How Can I Solve This No Duplicated 2 Column Calculation?-CodePudding

Hello StackOverflow People! I have some trouble here, I do some research but I still can't make it. I have two columns that are substracted from a Dataset, the columns are "# Externo" and "Nro Envio ML".

I want that the result of the code gives me only the numbers that exist in "# Externo" but no in "Nro Envio ML"

For Example:

If 41765931626 is only in "# Externo" column but no in "Nro Envio ML", I want to print that number. Also if no exist any number in "# Externo" that is not on "Nro Envio ML" I want to print some text print("No strange sales")

Here its the code I tried. Sorry for my bad english

    import numpy as np
df2=df2.dropna(subset=['Unnamed: 13'])
df2 = df2[df2['Unnamed: 13'] != 'Nro. Envío']
df2['Nro Envio ML']=df2['Unnamed: 13']

dfn=df2[["# Externo","Nro Envio ML"]]

dfn1 = dfn[dfn['# Externo'] != dfn['Nro Envio ML']]
dfn1

Also with diff It gives me values that are on 'Nro Envio ML'

Link for Sample: https://github.com/francoveracallorda/sample

CodePudding user response：

I would go outside of pandas and use the python built in set and compute the difference.
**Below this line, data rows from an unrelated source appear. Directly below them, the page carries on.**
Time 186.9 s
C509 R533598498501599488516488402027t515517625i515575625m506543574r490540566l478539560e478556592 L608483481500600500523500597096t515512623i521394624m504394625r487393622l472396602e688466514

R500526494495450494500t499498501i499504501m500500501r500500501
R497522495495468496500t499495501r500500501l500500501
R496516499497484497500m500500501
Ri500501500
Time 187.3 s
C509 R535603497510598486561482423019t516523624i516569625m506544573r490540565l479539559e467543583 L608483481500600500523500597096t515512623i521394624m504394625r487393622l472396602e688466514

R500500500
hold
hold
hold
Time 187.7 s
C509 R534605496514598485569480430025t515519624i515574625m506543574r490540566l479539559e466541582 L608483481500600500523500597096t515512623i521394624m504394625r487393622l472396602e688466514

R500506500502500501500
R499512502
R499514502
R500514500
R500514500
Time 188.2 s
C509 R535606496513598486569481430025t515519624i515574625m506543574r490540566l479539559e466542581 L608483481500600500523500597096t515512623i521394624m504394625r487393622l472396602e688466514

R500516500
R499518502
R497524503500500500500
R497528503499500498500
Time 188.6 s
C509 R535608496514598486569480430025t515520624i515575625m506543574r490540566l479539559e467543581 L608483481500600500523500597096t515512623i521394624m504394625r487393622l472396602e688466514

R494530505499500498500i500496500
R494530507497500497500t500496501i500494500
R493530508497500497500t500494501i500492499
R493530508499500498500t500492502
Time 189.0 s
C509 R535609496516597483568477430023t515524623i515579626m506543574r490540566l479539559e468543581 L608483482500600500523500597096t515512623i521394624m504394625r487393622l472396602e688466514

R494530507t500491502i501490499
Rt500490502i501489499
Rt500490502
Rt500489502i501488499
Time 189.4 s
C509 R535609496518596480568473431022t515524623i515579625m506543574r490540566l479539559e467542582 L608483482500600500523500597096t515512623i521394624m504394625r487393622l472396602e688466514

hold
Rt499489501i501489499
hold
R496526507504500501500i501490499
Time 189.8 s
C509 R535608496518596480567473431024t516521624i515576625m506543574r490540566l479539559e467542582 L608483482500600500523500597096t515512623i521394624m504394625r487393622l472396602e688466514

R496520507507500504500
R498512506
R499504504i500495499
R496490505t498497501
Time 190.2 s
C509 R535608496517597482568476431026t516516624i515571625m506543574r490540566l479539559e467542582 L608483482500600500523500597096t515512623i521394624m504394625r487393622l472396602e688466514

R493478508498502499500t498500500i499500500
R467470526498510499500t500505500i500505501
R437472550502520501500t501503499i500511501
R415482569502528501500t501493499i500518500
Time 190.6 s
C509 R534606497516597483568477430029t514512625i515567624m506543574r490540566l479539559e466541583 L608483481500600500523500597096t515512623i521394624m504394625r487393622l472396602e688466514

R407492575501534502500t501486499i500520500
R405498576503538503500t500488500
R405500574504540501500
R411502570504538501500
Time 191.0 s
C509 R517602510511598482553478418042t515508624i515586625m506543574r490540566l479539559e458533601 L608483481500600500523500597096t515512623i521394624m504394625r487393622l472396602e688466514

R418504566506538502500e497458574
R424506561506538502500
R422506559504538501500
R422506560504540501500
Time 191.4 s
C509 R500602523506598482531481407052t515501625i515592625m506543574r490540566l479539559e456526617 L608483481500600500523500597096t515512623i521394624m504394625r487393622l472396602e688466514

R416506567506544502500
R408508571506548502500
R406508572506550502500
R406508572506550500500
Here is a simplified example:

import pandas as pd

df = pd.DataFrame({
    "# Externo": [3, 5, 4, 2, 1, 7, 8],
    "Nro Envio ML": [4, 9, 0, 2, 1, 3, 5]
})

diff = set(df["# Externo"]) - set(df["Nro Envio ML"])
# diff contains the values that are in df["# Externo"] but not in df["Nro Envio ML"].

print(f"Weird sales: {diff}" if diff else "No strange sales")
# Output:
# Weird sales: {8, 7}

PS: If you want to stay inside pandas, you can use diff = df.loc[~df["# Externo"].isin(df["Nro Envio ML"]), "# Externo"] to compute the safe difference as a pd.Series.

CodePudding user response：

You can use ~ and isin of pandas.

series1 = pd.Series([2, 4, 8, 20, 10, 47, 99])
series2= pd.Series([1, 3, 6, 4, 10, 99, 50])
series3 = pd.Series([2, 4, 8, 20, 10, 47, 99])
df = pd.concat([series1, series2,series3], axis=1)

Case 1: Number in series1 but not in series2

diff = series1[~series1.isin(series2)]

Case 2: No any number in series1 and not in series2

same = series1[~series1.isin(series3)]